With the new SEC rules fast approaching, companies should be taking the initiative to detect, identify, and secure their infrastructure, mitigating the risk of data leaks and cybercrime that could prove crushing to their bottom line. Organizations are facing the same threats as their nation state counterparts, targeted by nation state-backed entities attempting to exfiltrate sensitive data and advance a cyberwar that is already transcending geographical boundaries.
These proposed SEC regulations would enable governments to get a better handle on the magnitude of the current threat landscape. Incident disclosure can also help companies and governmental organizations identify malicious activity on their networks. However, businesses must utilize this opportunity to convince investors and customers that they are doing everything within their power to avoid, protect, and defend against attacks.
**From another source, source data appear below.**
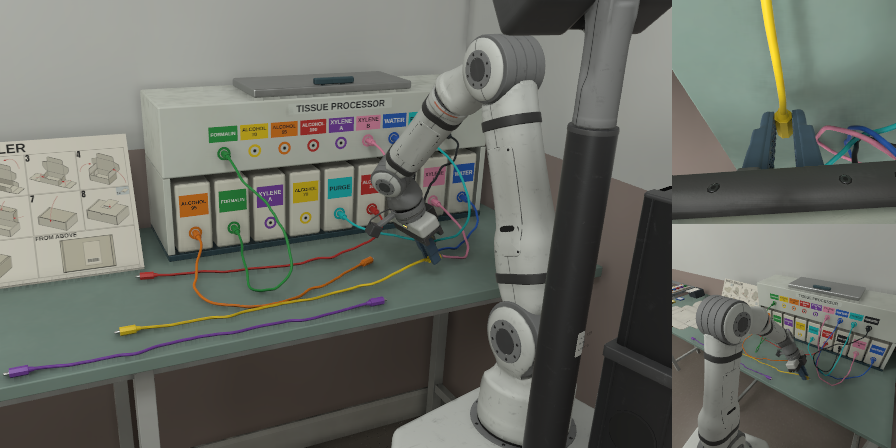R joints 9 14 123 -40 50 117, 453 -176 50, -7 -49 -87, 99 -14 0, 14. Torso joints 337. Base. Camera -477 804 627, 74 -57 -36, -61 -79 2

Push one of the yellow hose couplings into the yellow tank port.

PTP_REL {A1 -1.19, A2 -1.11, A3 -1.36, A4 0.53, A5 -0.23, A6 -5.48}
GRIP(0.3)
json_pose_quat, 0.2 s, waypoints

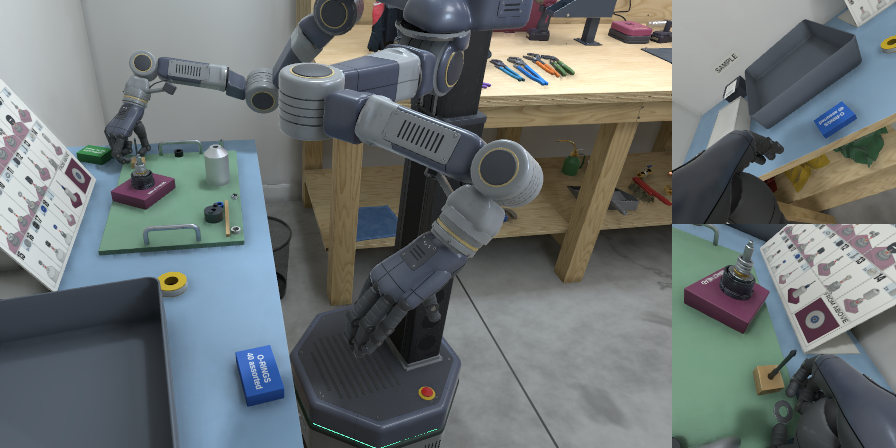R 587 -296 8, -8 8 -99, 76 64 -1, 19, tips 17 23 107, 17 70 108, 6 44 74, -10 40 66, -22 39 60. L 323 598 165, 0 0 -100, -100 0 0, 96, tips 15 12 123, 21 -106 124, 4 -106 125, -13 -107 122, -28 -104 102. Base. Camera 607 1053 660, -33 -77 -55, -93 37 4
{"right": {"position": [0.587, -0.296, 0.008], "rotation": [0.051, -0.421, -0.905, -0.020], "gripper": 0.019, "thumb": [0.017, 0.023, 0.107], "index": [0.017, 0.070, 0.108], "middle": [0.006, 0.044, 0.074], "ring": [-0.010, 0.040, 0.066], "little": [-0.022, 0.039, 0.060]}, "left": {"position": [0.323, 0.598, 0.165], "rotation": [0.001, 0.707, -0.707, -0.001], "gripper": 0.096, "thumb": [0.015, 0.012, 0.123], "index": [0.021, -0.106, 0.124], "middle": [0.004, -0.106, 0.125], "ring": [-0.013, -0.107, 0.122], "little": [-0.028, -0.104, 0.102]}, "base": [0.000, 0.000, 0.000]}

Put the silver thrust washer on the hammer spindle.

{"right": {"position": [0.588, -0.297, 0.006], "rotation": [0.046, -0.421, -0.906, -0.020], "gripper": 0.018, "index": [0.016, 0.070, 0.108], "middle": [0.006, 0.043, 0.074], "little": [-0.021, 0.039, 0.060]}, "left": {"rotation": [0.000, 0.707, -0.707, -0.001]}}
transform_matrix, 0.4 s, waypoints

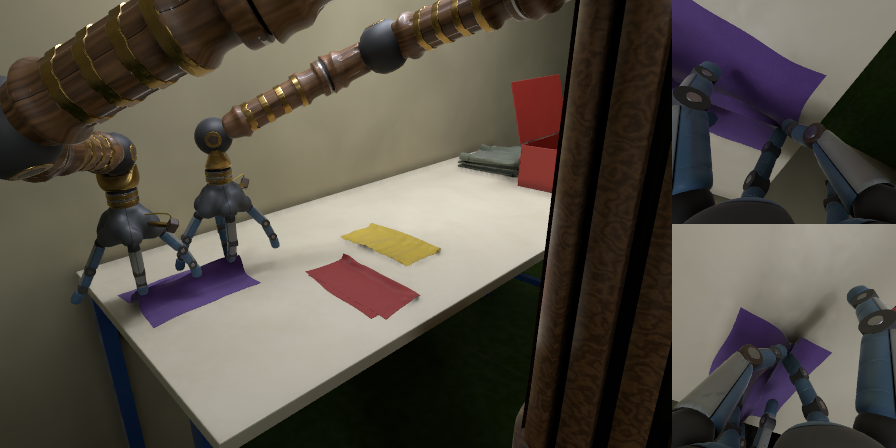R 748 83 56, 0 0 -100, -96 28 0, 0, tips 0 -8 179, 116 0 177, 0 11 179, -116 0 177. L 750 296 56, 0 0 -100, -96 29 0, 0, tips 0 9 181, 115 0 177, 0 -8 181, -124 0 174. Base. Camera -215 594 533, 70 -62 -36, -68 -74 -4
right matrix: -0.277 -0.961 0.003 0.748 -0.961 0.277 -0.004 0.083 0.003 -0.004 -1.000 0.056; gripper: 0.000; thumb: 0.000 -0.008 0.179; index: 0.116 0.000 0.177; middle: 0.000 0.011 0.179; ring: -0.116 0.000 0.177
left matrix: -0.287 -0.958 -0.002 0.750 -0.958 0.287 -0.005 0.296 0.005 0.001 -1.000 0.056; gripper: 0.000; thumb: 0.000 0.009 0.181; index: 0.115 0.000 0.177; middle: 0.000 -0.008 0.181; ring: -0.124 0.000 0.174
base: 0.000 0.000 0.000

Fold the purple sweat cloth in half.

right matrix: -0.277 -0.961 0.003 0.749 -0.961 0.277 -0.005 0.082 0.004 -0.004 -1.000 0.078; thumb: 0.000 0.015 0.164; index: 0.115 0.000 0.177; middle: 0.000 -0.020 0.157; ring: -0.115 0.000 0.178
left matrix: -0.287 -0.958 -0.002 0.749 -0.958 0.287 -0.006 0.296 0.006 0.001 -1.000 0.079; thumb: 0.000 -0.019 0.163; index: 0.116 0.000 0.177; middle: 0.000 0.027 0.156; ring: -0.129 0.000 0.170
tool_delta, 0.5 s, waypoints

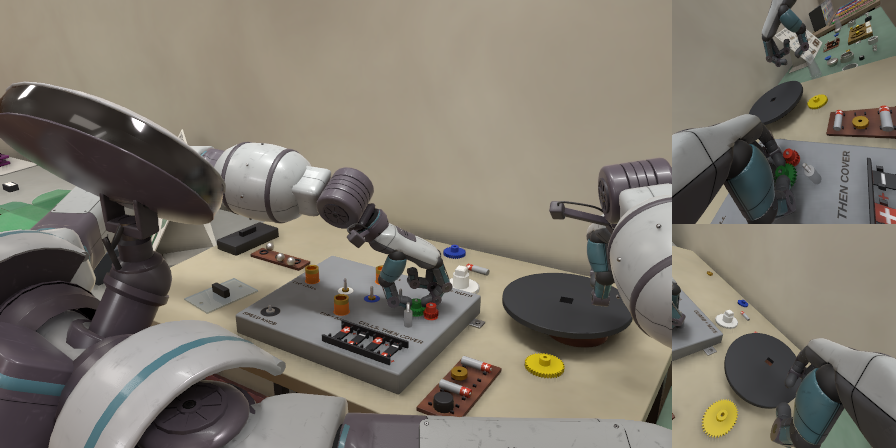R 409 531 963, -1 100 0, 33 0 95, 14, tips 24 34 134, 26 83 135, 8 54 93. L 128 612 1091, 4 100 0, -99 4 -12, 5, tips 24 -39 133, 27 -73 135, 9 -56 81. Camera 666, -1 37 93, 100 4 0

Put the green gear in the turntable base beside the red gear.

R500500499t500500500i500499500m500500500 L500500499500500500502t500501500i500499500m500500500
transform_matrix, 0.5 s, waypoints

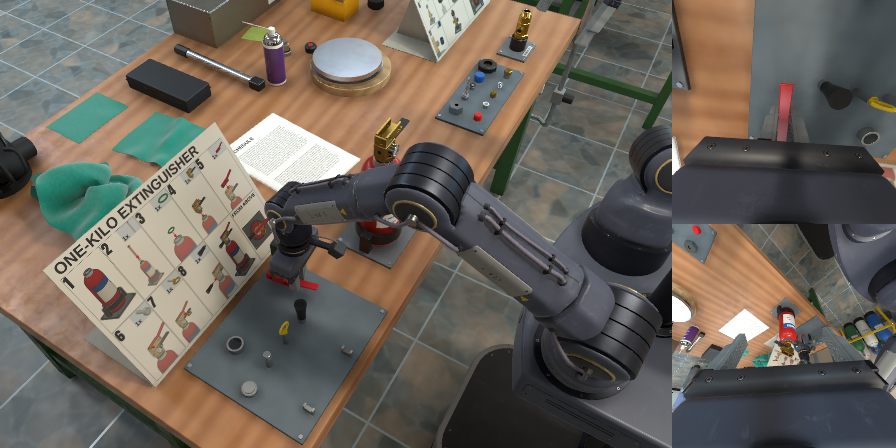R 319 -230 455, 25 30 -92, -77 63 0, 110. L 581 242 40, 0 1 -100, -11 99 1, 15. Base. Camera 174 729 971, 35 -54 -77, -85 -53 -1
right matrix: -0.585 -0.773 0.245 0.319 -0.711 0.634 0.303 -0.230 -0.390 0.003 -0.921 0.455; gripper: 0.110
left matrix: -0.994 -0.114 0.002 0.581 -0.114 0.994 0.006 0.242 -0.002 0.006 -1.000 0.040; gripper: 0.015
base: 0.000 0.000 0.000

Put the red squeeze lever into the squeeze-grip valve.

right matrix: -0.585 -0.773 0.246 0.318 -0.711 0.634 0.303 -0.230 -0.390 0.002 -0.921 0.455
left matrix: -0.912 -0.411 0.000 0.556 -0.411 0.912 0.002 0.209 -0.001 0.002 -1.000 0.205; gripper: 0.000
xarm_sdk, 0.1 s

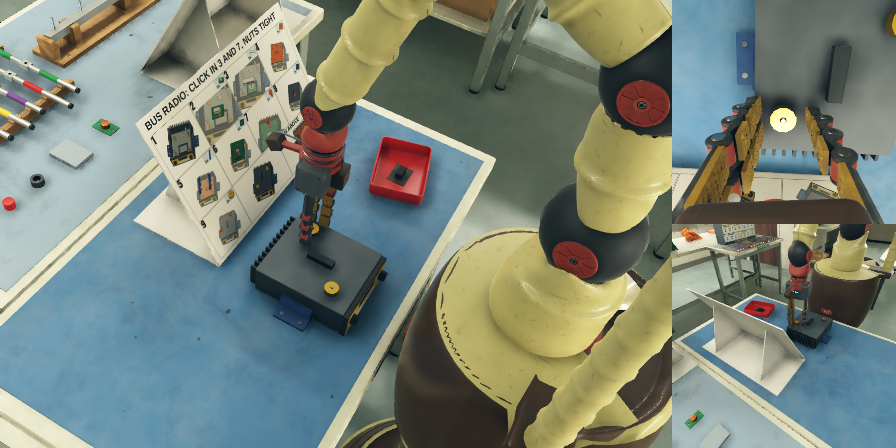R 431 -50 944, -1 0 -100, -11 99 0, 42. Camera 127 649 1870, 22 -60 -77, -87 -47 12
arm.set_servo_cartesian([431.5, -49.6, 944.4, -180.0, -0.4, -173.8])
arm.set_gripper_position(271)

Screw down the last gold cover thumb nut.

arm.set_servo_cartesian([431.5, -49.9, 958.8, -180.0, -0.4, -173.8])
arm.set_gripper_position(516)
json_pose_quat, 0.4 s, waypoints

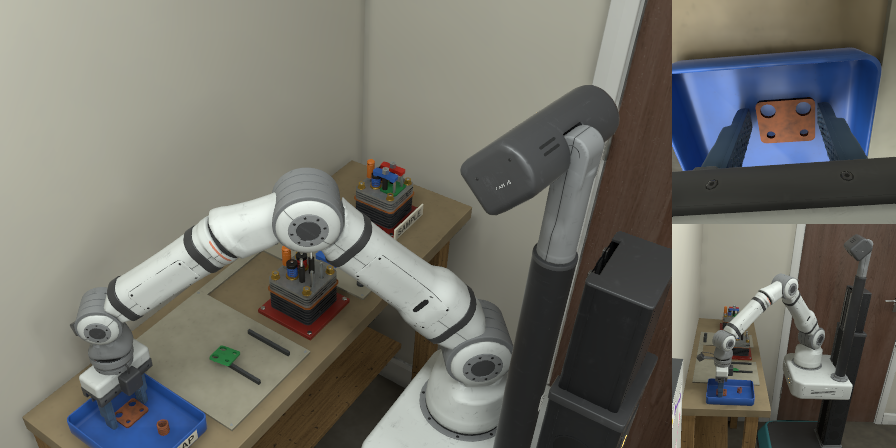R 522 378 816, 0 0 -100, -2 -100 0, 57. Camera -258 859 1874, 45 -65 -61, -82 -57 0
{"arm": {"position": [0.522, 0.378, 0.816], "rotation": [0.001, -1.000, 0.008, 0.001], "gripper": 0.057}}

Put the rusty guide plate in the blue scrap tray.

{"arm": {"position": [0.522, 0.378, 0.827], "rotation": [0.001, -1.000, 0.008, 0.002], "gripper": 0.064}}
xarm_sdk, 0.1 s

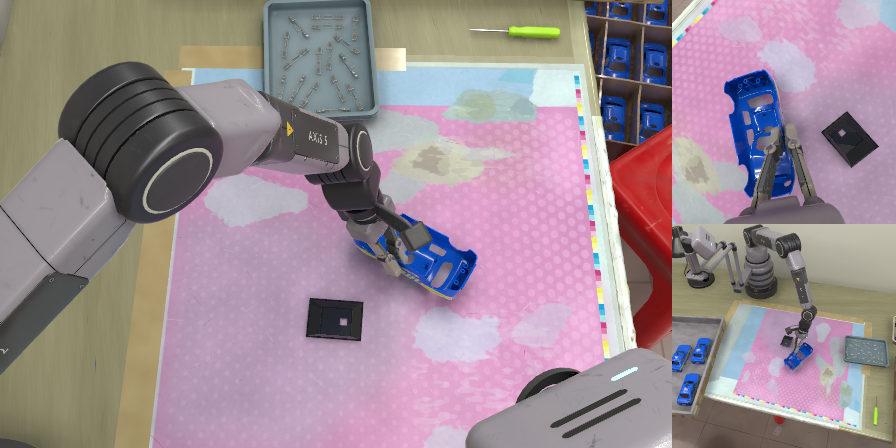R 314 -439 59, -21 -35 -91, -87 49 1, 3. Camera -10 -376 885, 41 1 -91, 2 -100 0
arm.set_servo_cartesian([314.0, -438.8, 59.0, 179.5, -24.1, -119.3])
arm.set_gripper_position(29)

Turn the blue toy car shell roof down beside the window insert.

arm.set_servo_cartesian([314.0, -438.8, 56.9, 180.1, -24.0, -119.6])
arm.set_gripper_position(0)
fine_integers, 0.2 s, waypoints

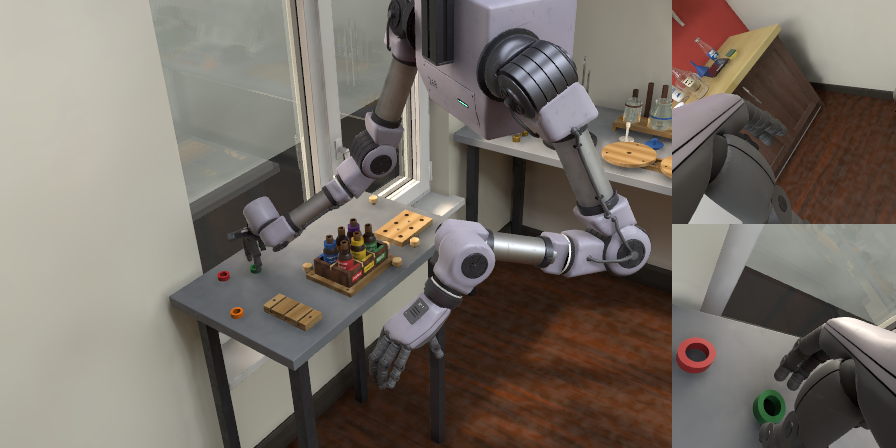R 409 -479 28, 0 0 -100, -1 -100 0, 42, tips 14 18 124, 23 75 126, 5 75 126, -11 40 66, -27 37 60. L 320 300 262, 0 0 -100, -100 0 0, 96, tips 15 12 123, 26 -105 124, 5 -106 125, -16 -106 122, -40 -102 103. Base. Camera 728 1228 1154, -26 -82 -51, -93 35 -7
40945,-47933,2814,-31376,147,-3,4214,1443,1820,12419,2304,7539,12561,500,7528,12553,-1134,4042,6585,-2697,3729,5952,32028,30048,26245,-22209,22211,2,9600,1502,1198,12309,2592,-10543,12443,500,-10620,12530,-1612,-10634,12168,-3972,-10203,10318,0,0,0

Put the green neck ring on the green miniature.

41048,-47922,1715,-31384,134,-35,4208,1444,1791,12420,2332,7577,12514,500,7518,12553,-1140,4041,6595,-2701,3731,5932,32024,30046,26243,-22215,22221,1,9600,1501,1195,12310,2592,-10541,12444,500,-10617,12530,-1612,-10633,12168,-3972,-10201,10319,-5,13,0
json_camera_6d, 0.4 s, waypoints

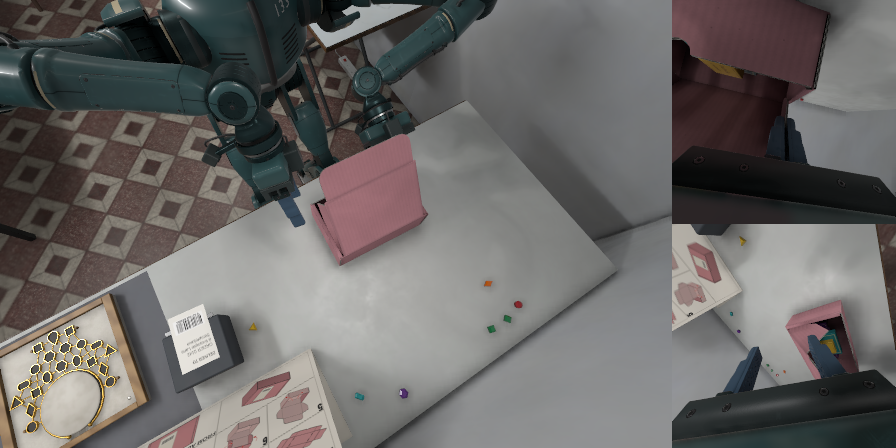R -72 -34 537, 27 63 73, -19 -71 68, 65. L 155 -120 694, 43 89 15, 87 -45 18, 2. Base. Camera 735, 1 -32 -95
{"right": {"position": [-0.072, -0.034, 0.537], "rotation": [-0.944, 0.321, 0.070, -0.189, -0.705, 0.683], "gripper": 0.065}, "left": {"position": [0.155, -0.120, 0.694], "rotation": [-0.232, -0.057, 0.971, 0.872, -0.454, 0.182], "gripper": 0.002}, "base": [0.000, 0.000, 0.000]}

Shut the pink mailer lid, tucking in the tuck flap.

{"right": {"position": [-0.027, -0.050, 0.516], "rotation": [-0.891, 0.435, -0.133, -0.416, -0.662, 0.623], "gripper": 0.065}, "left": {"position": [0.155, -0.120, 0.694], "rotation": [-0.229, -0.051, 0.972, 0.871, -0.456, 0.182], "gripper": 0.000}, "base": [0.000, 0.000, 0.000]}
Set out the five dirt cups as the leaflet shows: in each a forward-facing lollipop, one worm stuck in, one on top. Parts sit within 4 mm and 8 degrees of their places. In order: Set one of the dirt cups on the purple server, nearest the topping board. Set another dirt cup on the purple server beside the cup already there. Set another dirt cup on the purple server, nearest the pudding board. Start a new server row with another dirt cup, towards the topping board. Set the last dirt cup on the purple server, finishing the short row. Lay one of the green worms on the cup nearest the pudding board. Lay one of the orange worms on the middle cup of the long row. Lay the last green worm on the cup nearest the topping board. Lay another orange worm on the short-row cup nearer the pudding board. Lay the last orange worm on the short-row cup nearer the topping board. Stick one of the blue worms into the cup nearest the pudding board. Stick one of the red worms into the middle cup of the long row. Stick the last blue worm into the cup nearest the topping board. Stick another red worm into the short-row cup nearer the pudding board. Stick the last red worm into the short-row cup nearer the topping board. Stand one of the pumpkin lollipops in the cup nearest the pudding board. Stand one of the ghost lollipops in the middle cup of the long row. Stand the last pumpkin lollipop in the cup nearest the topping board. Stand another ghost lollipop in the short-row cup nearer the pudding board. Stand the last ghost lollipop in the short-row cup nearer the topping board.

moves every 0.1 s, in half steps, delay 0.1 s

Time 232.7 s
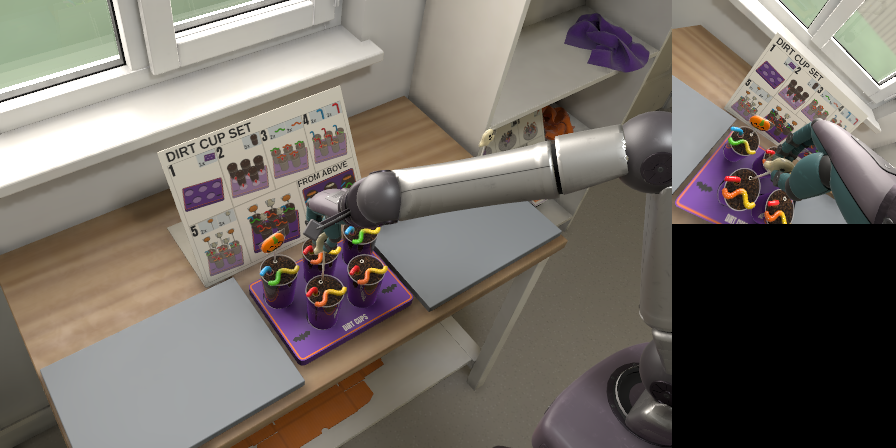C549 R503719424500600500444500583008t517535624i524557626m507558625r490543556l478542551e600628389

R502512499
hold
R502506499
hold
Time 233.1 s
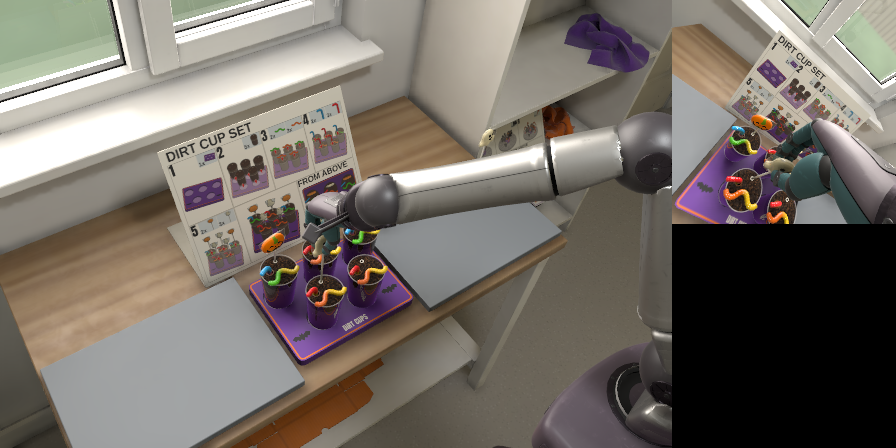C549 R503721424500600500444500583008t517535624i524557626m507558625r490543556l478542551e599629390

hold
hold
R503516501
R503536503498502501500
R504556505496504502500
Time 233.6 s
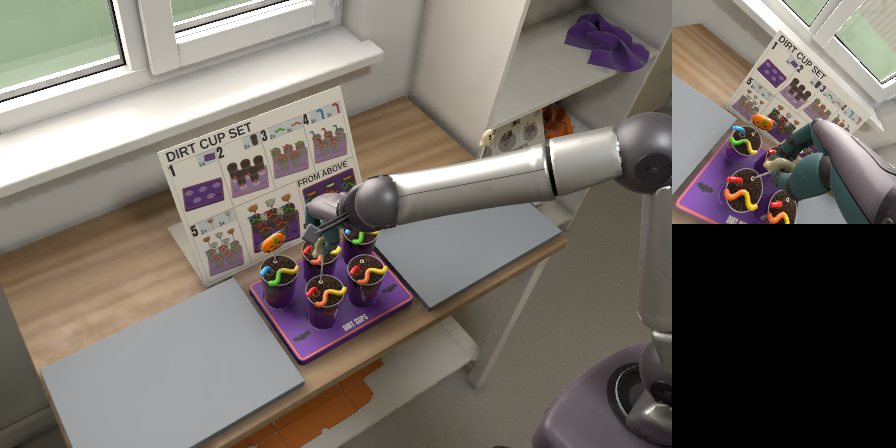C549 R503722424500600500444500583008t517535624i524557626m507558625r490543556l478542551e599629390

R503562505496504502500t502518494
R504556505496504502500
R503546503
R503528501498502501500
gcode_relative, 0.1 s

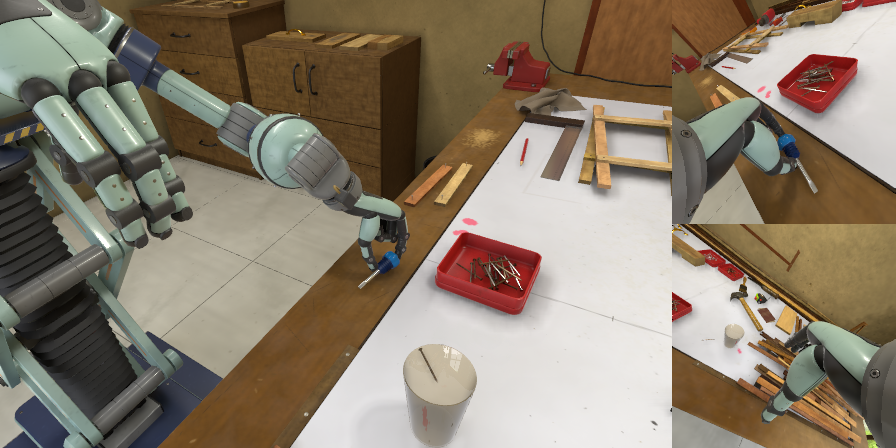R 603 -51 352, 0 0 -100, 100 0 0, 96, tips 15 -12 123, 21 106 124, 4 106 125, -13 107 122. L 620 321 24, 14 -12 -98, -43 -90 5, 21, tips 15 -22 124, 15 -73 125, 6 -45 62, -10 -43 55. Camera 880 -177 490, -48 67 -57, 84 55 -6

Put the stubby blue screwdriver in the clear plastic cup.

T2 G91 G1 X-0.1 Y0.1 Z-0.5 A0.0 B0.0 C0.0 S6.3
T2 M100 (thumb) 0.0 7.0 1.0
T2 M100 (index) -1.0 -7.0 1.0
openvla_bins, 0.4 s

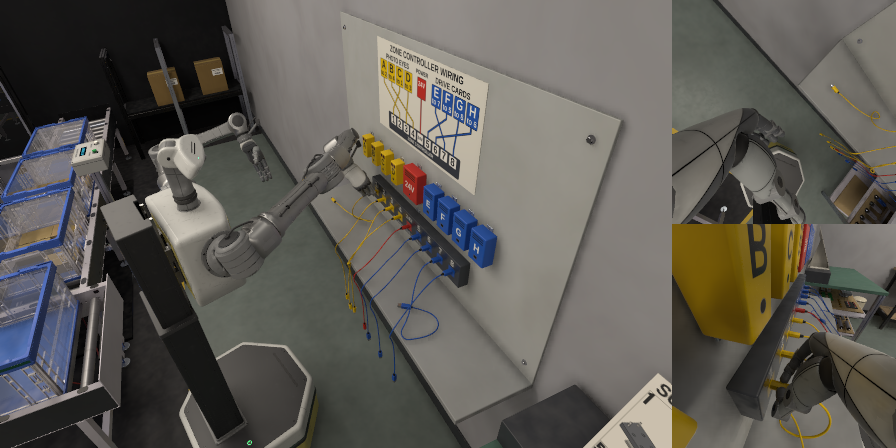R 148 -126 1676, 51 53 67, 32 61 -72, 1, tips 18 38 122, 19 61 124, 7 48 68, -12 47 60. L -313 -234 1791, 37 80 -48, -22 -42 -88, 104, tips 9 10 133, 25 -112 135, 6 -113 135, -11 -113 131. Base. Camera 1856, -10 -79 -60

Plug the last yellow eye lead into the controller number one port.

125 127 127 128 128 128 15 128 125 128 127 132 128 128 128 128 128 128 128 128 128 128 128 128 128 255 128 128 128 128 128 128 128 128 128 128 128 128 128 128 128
Cyber ranges can provide empirical evidence to customers that organizations are regularly testing and advancing their systems to combat the latest threats. Examining the efficiency of your people, processes, and technology through cyber ranges is essential for organizations to thwart attackers and support businesses in managing their cyber risks. The use of an effective cyber range would also ensure that businesses are adhering to regulatory standards, whilst simultaneously reassuring customers, shareholders, and investors.
William Hutchison is CEO of SimSpace, a cybersecurity solution provider for enterprises, governments, and critical infrastructure.